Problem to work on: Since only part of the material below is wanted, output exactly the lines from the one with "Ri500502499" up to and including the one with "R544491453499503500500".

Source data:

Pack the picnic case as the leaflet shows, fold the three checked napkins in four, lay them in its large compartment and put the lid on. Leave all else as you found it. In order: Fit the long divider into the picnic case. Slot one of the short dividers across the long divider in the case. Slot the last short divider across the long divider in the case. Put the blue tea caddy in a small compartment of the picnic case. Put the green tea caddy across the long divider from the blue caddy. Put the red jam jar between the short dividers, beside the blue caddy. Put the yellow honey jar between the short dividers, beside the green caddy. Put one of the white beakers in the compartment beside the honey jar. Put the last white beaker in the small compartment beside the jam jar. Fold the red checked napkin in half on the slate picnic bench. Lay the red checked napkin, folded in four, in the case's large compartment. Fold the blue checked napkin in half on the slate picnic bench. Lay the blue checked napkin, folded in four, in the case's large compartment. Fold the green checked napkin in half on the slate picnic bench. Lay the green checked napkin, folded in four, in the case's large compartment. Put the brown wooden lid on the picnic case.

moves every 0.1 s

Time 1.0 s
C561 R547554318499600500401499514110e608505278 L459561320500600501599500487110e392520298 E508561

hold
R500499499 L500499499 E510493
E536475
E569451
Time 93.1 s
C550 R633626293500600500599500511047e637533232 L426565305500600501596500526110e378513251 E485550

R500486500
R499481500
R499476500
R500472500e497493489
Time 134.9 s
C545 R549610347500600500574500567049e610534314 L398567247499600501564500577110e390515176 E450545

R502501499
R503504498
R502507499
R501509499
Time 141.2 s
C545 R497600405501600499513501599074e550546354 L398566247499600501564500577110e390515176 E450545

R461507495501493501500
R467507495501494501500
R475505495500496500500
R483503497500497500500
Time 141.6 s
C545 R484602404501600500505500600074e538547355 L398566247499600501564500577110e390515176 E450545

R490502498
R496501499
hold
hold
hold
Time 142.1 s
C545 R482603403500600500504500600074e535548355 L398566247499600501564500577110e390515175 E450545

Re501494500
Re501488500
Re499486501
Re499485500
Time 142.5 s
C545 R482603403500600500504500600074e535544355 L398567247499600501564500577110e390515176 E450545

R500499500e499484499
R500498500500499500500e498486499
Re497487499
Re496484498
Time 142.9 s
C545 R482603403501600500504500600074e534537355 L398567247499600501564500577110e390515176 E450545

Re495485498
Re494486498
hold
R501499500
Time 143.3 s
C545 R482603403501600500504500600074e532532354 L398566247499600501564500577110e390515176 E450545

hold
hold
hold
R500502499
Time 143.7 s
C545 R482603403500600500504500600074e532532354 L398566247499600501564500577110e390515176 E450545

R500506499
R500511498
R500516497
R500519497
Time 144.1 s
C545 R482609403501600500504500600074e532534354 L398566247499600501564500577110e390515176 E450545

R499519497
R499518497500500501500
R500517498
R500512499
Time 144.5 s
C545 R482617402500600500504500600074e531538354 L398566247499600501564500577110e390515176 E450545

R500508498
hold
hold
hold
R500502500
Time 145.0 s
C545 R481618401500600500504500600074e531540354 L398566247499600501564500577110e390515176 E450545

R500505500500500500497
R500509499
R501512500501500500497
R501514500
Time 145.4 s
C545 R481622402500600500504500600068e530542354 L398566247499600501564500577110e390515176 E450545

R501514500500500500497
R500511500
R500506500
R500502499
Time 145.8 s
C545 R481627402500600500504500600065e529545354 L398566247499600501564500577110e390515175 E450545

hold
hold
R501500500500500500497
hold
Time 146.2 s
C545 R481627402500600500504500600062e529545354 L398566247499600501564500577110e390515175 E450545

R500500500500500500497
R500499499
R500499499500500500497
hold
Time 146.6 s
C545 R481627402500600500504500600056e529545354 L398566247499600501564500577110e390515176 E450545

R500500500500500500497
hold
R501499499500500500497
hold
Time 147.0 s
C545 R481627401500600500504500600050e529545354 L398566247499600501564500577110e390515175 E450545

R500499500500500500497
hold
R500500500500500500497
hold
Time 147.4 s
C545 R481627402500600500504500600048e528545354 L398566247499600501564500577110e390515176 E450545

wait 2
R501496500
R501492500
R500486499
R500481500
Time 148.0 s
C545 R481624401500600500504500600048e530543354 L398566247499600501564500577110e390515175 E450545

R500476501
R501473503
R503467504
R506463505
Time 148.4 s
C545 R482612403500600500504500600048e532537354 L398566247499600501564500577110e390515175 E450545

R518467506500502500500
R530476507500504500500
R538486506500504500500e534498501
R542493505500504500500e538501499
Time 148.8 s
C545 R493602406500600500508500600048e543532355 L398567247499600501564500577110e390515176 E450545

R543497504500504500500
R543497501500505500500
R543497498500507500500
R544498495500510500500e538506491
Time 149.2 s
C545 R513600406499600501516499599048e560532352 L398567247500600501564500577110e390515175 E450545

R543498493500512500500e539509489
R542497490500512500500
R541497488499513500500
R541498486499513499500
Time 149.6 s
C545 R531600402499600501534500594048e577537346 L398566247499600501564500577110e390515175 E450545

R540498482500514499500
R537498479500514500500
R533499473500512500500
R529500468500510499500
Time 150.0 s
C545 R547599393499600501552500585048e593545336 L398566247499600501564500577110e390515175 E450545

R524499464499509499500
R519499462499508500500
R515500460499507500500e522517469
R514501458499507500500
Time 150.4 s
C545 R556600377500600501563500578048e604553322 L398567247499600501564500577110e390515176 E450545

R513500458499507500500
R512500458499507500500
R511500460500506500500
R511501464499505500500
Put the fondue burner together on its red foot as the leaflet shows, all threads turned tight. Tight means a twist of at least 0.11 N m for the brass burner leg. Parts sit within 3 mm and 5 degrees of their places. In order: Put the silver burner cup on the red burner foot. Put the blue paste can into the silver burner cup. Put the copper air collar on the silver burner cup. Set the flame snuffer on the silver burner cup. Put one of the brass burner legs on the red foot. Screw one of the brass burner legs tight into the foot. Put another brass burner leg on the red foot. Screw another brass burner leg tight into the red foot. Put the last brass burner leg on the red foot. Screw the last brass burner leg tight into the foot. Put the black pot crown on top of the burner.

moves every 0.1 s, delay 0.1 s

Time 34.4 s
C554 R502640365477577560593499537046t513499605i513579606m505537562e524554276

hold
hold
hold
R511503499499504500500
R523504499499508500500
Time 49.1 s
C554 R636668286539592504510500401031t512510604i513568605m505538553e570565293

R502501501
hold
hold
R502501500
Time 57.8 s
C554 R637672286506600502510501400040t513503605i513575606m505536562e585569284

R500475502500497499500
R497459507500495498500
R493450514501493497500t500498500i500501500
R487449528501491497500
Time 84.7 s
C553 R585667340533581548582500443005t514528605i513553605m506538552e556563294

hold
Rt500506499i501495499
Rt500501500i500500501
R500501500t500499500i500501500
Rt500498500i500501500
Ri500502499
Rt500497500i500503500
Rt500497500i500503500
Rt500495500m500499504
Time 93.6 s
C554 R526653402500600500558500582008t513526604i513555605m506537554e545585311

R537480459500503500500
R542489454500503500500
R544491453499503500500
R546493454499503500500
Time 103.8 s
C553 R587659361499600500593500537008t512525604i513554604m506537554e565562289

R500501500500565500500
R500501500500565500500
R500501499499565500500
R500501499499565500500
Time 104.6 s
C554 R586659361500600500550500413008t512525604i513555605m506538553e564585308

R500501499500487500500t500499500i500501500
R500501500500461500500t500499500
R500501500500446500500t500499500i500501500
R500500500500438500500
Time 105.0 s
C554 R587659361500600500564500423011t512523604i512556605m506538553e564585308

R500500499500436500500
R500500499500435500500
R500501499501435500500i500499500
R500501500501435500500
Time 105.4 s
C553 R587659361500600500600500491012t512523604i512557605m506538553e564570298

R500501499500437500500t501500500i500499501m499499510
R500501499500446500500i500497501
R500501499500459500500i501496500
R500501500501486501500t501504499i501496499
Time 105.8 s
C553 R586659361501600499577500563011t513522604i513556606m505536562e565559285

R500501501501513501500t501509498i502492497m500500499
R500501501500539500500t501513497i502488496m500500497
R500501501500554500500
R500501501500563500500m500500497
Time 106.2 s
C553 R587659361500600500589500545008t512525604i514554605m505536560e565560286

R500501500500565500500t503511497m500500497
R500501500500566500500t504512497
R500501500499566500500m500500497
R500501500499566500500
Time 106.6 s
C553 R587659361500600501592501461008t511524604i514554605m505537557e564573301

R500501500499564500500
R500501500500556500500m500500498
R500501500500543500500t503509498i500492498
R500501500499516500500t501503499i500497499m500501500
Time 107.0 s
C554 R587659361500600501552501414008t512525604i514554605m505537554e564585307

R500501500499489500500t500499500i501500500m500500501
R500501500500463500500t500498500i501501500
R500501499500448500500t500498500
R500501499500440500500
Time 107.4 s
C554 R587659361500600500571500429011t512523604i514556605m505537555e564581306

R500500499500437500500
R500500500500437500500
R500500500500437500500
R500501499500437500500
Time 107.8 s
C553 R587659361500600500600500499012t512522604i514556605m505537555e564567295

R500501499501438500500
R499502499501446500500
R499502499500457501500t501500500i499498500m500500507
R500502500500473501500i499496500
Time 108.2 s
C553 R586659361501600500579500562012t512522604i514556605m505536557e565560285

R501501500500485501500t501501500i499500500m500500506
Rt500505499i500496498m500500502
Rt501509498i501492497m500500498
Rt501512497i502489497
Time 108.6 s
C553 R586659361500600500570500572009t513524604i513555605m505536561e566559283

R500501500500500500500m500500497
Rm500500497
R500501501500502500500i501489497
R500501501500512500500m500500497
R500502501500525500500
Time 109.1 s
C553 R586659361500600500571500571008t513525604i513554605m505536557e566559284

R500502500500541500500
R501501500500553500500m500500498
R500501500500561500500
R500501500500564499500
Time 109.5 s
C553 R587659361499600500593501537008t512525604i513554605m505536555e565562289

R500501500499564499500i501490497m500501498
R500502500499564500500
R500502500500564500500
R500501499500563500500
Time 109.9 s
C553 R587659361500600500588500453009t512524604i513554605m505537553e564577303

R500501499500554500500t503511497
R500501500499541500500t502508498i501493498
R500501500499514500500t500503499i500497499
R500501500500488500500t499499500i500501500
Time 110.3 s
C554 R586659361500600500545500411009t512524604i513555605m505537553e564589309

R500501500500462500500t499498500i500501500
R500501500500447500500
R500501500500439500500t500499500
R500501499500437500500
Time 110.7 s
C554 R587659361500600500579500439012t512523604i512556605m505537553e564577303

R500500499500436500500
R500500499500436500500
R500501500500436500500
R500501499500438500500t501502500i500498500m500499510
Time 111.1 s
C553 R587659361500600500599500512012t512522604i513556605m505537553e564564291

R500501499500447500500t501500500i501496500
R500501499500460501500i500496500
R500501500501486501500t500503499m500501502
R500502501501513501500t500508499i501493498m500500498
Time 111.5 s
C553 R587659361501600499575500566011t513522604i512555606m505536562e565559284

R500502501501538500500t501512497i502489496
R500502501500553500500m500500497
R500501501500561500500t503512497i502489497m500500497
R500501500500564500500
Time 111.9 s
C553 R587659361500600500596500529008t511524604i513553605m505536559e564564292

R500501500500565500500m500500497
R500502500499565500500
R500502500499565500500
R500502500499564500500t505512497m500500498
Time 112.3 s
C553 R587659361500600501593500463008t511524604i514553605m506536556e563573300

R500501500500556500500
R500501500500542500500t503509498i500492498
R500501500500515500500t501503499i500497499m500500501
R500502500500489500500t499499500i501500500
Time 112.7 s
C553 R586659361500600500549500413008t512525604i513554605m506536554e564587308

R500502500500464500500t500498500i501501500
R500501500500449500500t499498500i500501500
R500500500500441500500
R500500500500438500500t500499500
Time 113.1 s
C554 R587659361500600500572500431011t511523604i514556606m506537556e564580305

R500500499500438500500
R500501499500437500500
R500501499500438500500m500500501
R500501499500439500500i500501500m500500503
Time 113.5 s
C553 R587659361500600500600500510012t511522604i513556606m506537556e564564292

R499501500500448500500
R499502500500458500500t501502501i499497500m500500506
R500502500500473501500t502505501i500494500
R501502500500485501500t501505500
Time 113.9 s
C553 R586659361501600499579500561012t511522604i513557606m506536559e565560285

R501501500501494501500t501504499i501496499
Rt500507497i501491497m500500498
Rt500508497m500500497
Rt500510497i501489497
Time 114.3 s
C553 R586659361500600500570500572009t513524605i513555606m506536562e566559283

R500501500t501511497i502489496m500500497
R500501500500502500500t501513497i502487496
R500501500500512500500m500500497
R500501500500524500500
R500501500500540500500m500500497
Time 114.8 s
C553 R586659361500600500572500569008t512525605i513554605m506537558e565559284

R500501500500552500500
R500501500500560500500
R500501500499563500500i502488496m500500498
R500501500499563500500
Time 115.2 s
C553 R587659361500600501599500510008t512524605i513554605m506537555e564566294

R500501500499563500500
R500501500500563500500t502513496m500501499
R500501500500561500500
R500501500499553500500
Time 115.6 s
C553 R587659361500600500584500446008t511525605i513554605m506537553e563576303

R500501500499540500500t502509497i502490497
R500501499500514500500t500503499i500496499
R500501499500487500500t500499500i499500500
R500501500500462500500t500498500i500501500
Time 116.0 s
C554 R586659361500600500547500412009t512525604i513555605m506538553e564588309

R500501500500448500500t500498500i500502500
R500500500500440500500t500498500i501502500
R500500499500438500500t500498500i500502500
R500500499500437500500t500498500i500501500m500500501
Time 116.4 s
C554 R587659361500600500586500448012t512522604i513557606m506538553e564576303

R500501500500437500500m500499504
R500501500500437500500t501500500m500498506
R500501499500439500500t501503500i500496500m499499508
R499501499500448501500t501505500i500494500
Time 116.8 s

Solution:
Ri500502499
Rt500497500i500503500
Rt500497500i500503500
Rt500495500m500499504
Time 93.6 s
C554 R526653402500600500558500582008t513526604i513555605m506537554e545585311

R537480459500503500500
R542489454500503500500
R544491453499503500500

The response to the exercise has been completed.